Dr Simonov said a process for the carbon-free production of fertilisers using renewable energy had been known for some time but it was not very selective.

“Typically, a significant portion, sometimes as large as half of the electricity was used in making other unwanted compounds, making the process impractical,” Dr Simonov said.

“Our new discovery shows how ammonia can be made with complete selectivity.”

Co-leader in the work, Professor Doug MacFarlane, said that reaching 100% selectivity for ammonia was a vital step in making the process industrially practical.

“This discovery builds on years of work in our group understanding the fundamental chemistry underpinning the process,” Professor MacFarlane said.

Dr Du said another important feature of the new electrolyte was the high stability it provided to the process.

“Since the electricity is exclusively used for the nitrogen to ammonia reaction, no degradation processes can occur and the process can operate stably on a long timescale,” Dr Du said.

Monash has spun off a company, Jupiter Ionics, which is scaling up the process discovered by the research team.

Jupiter Ionics recently initiated a scale up project supported by funding from the Federal Government CRC Program along with partners Fortescue Future Industries, WesCEF and SJDC Produce Ltd.
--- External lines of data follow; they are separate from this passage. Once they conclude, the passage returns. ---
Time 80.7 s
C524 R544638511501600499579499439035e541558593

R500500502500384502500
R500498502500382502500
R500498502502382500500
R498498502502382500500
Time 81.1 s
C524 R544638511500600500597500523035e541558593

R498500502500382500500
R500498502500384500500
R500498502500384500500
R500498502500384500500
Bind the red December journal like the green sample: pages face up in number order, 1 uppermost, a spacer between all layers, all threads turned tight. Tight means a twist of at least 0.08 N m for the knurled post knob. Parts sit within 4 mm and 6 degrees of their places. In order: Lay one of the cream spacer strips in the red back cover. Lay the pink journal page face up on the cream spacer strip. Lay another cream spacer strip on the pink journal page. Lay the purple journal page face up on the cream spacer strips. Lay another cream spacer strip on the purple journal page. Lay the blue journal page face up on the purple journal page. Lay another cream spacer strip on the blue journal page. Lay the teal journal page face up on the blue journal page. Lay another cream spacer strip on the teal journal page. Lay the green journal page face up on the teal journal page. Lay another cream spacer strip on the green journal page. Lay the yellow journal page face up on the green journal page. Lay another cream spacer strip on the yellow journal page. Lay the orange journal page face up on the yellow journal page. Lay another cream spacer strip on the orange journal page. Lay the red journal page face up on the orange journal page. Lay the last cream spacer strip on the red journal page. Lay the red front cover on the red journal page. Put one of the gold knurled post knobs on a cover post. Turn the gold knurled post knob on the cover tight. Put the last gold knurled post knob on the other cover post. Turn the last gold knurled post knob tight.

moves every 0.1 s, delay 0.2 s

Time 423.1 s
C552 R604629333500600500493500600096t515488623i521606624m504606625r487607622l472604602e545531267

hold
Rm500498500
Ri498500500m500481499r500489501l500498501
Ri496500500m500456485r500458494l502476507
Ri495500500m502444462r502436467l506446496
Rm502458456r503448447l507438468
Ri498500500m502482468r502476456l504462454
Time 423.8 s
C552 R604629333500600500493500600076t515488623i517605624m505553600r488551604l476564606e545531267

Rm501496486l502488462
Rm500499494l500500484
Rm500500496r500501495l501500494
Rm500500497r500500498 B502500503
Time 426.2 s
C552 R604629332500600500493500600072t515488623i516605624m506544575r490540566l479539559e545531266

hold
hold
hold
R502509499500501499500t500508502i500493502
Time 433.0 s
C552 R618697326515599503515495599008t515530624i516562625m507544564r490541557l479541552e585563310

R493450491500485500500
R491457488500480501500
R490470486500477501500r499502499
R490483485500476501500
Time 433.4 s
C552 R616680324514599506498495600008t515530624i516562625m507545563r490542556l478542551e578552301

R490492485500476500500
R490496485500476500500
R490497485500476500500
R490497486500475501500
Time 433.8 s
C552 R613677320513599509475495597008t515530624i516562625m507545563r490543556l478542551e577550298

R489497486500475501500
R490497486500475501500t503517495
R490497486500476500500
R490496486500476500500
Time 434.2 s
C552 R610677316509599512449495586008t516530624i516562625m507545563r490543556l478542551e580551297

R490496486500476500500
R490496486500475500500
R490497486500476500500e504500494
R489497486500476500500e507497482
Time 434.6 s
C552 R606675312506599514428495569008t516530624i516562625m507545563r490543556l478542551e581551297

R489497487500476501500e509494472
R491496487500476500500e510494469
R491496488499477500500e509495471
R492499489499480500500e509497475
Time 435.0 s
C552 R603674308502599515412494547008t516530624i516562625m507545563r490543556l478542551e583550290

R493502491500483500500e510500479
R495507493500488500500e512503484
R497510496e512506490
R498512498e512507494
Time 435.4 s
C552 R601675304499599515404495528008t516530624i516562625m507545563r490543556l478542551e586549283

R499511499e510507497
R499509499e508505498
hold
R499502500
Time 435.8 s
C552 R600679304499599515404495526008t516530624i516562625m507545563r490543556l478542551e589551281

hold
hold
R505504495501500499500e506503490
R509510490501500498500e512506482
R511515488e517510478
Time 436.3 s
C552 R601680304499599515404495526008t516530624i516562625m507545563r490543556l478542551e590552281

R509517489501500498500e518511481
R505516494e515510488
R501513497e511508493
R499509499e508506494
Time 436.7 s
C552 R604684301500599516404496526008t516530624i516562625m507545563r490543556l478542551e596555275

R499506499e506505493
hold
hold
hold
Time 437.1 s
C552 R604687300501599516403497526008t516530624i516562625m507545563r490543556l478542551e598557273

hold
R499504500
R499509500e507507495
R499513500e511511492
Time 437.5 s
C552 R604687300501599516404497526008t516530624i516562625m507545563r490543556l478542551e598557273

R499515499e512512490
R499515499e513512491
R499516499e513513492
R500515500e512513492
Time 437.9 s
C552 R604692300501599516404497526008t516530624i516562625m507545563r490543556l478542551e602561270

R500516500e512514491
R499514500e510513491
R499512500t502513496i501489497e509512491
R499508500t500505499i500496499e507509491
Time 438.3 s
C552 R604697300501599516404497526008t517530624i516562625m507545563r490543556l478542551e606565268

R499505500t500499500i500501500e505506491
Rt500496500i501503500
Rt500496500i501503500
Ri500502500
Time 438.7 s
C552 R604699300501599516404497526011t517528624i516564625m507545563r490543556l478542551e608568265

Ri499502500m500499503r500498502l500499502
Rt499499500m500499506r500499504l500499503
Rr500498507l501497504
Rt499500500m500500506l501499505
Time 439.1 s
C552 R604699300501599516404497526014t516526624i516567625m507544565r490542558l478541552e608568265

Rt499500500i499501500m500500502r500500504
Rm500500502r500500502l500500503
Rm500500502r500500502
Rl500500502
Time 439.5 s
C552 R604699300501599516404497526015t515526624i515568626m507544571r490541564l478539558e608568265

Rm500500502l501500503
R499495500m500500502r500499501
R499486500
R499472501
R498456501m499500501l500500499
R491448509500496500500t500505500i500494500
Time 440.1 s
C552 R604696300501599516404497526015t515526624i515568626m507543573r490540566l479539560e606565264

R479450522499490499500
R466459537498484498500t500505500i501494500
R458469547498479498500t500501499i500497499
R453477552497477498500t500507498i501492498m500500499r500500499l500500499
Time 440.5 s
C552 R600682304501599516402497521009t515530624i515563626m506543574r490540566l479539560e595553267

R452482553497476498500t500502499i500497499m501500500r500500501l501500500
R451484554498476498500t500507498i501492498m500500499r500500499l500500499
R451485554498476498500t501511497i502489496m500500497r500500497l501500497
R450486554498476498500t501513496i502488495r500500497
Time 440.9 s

Jupiter Ionics hopes to have its first prototype devices on a farm in regional Victoria next year, according to the company’s CEO Dr Charlie Day.

“This new research is opening up a novel pathway to ammonia production, over a century after Haber and Bosch first developed their eponymous process,” Dr Day said.

“Importantly, it will enable production at a range of scales and in a range of settings, all powered by increasingly abundant and cheap renewable energy.”

Of particular interest to the agricultural sector, the technology can be installed on farms or in regional centres producing fertilisers locally using onsite renewable energy supplies.

This is a revolution in fertiliser production underpinning the move towards sustainable farming.